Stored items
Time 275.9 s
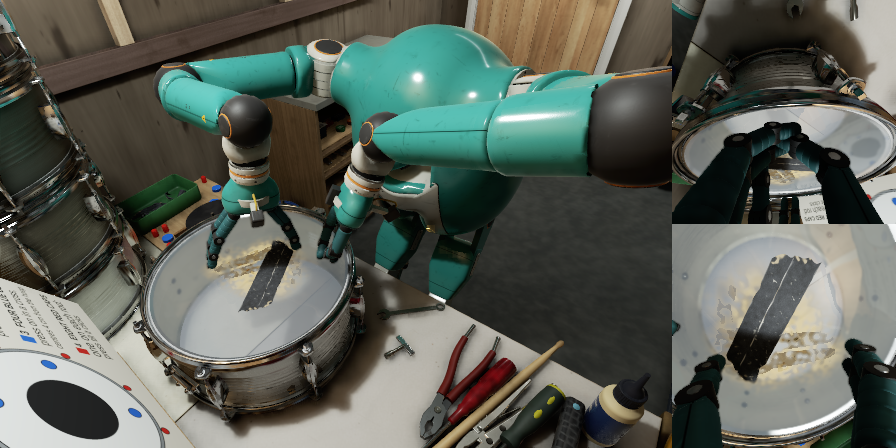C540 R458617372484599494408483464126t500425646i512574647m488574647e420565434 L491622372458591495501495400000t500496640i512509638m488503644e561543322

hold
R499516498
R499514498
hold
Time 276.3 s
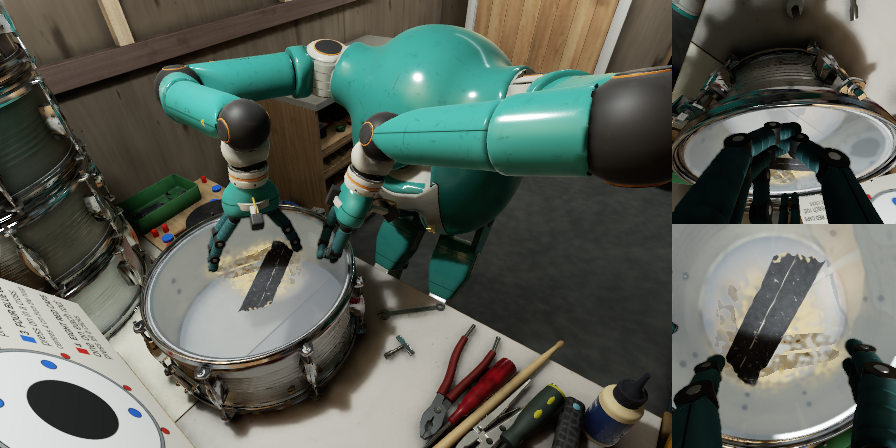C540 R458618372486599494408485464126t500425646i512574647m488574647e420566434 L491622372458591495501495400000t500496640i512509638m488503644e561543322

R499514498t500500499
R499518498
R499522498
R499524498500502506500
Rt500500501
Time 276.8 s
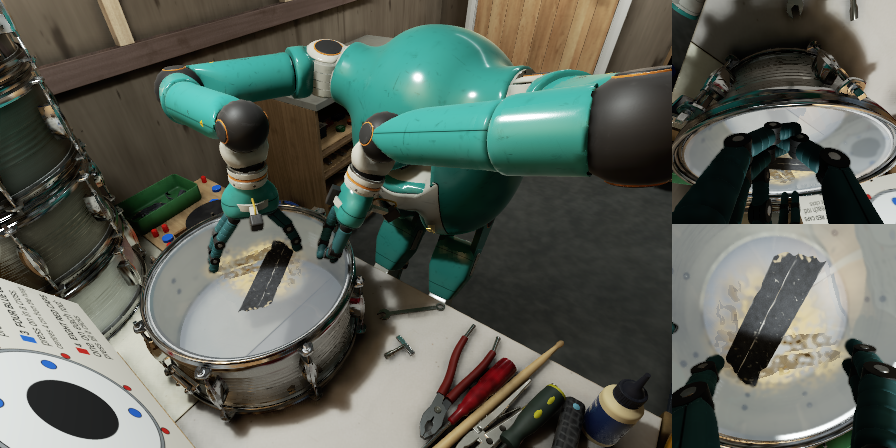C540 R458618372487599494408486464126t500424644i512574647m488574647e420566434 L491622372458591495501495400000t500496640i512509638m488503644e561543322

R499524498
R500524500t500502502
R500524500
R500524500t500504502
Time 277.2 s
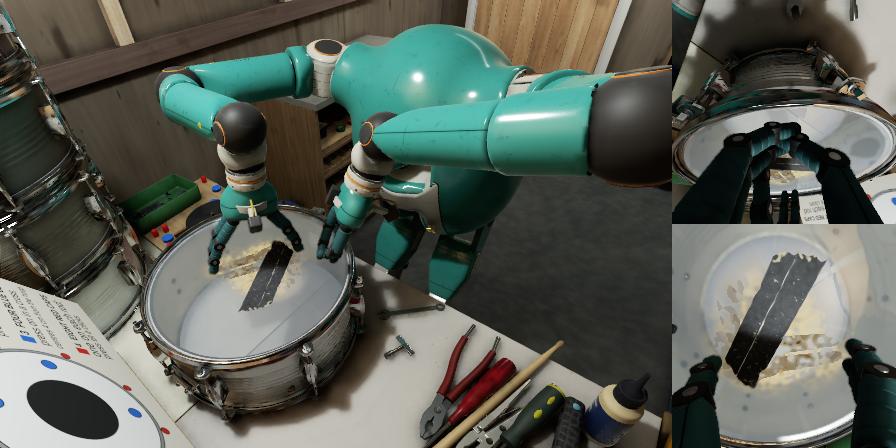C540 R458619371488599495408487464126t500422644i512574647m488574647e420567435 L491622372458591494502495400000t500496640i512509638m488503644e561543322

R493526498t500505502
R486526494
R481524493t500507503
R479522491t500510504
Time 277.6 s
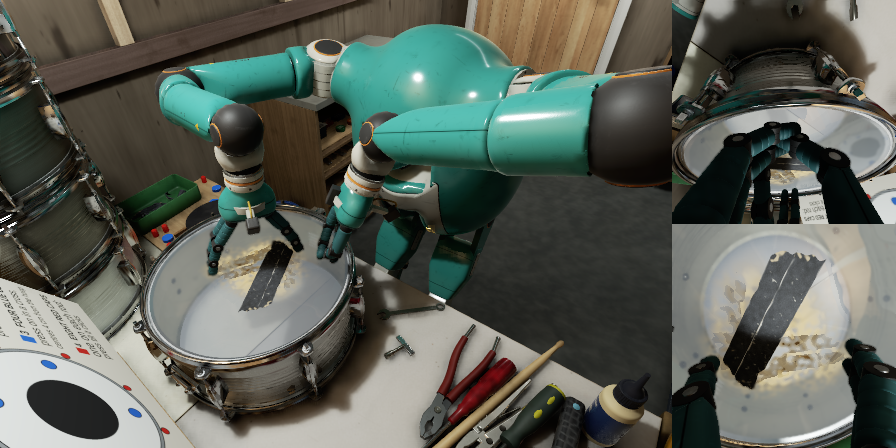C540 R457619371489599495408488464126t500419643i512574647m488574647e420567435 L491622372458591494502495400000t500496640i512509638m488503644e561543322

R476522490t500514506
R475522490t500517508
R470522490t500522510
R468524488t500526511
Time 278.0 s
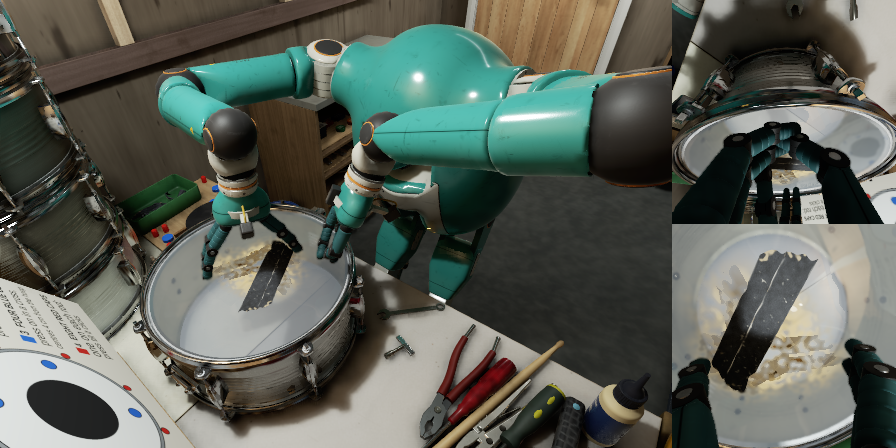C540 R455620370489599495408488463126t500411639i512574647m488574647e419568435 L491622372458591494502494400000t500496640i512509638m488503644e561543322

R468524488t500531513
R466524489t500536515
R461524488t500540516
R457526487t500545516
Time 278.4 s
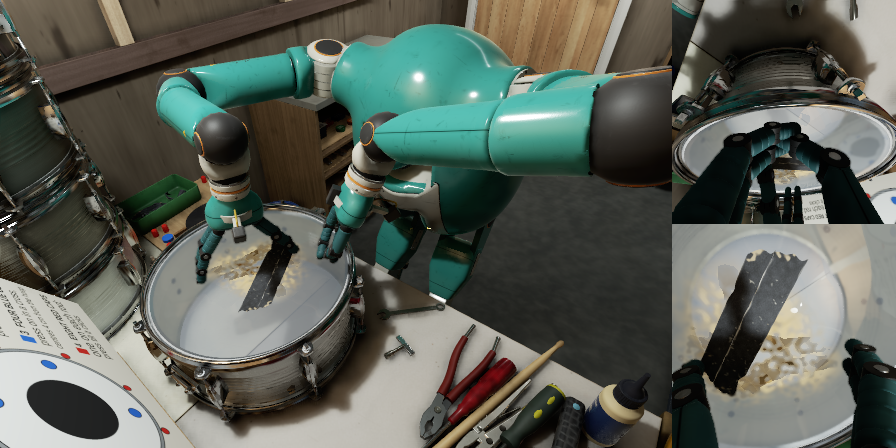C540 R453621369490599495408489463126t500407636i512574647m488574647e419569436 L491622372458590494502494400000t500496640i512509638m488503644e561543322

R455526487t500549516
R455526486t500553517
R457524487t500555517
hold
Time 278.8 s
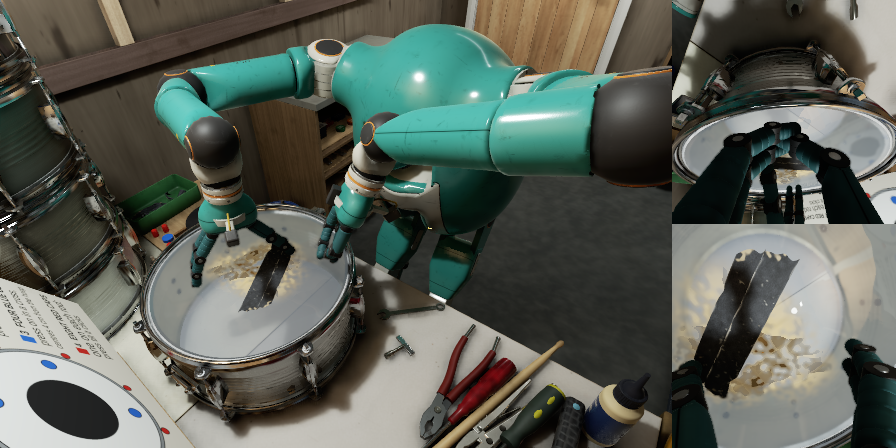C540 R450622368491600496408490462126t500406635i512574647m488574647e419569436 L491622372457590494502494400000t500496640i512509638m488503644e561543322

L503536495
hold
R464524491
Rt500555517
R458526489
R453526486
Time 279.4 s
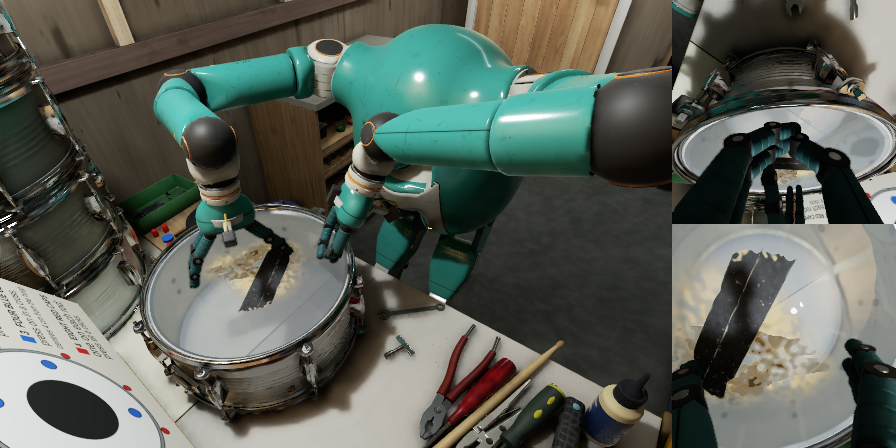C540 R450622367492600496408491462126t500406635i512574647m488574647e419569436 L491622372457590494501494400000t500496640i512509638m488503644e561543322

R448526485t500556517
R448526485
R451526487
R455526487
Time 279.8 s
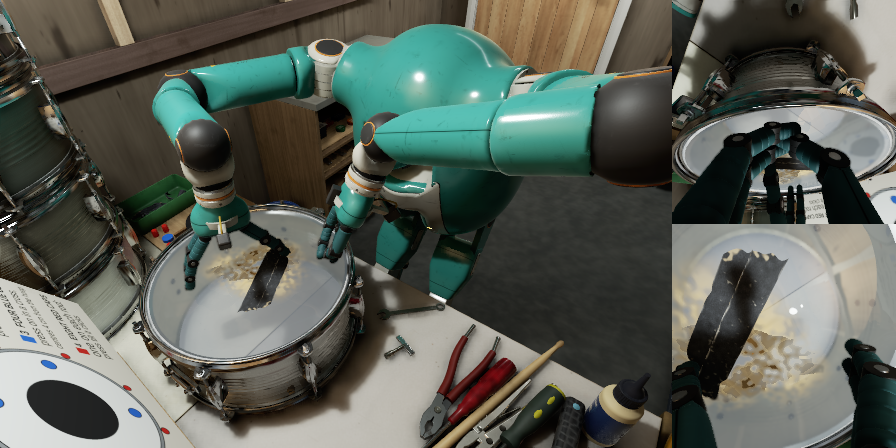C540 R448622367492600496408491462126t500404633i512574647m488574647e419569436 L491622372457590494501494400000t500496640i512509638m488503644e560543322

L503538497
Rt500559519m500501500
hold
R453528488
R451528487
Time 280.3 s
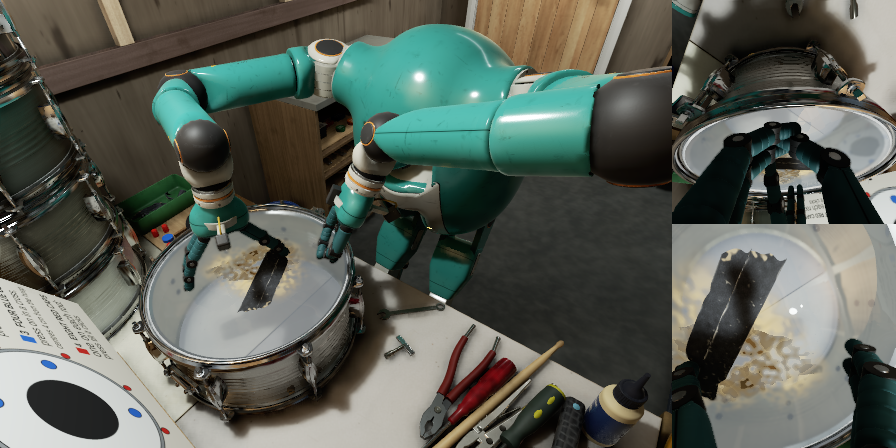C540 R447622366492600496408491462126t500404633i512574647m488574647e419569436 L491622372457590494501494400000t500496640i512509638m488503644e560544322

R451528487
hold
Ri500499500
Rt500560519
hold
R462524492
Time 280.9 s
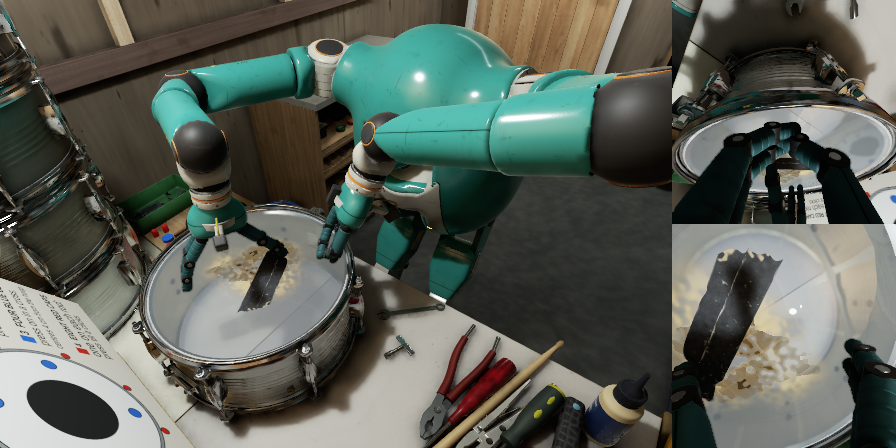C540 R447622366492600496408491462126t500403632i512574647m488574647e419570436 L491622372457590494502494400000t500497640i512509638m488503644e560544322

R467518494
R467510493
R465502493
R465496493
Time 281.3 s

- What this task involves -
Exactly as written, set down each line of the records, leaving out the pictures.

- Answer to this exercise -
Time 275.9 s
C540 R458617372484599494408483464126t500425646i512574647m488574647e420565434 L491622372458591495501495400000t500496640i512509638m488503644e561543322

hold
R499516498
R499514498
hold
Time 276.3 s
C540 R458618372486599494408485464126t500425646i512574647m488574647e420566434 L491622372458591495501495400000t500496640i512509638m488503644e561543322

R499514498t500500499
R499518498
R499522498
R499524498500502506500
Rt500500501
Time 276.8 s
C540 R458618372487599494408486464126t500424644i512574647m488574647e420566434 L491622372458591495501495400000t500496640i512509638m488503644e561543322

R499524498
R500524500t500502502
R500524500
R500524500t500504502
Time 277.2 s
C540 R458619371488599495408487464126t500422644i512574647m488574647e420567435 L491622372458591494502495400000t500496640i512509638m488503644e561543322

R493526498t500505502
R486526494
R481524493t500507503
R479522491t500510504
Time 277.6 s
C540 R457619371489599495408488464126t500419643i512574647m488574647e420567435 L491622372458591494502495400000t500496640i512509638m488503644e561543322

R476522490t500514506
R475522490t500517508
R470522490t500522510
R468524488t500526511
Time 278.0 s
C540 R455620370489599495408488463126t500411639i512574647m488574647e419568435 L491622372458591494502494400000t500496640i512509638m488503644e561543322

R468524488t500531513
R466524489t500536515
R461524488t500540516
R457526487t500545516
Time 278.4 s
C540 R453621369490599495408489463126t500407636i512574647m488574647e419569436 L491622372458590494502494400000t500496640i512509638m488503644e561543322

R455526487t500549516
R455526486t500553517
R457524487t500555517
hold
Time 278.8 s
C540 R450622368491600496408490462126t500406635i512574647m488574647e419569436 L491622372457590494502494400000t500496640i512509638m488503644e561543322

L503536495
hold
R464524491
Rt500555517
R458526489
R453526486
Time 279.4 s
C540 R450622367492600496408491462126t500406635i512574647m488574647e419569436 L491622372457590494501494400000t500496640i512509638m488503644e561543322

R448526485t500556517
R448526485
R451526487
R455526487
Time 279.8 s
C540 R448622367492600496408491462126t500404633i512574647m488574647e419569436 L491622372457590494501494400000t500496640i512509638m488503644e560543322

L503538497
Rt500559519m500501500
hold
R453528488
R451528487
Time 280.3 s
C540 R447622366492600496408491462126t500404633i512574647m488574647e419569436 L491622372457590494501494400000t500496640i512509638m488503644e560544322

R451528487
hold
Ri500499500
Rt500560519
hold
R462524492
Time 280.9 s
C540 R447622366492600496408491462126t500403632i512574647m488574647e419570436 L491622372457590494502494400000t500497640i512509638m488503644e560544322

R467518494
R467510493
R465502493
R465496493
Time 281.3 s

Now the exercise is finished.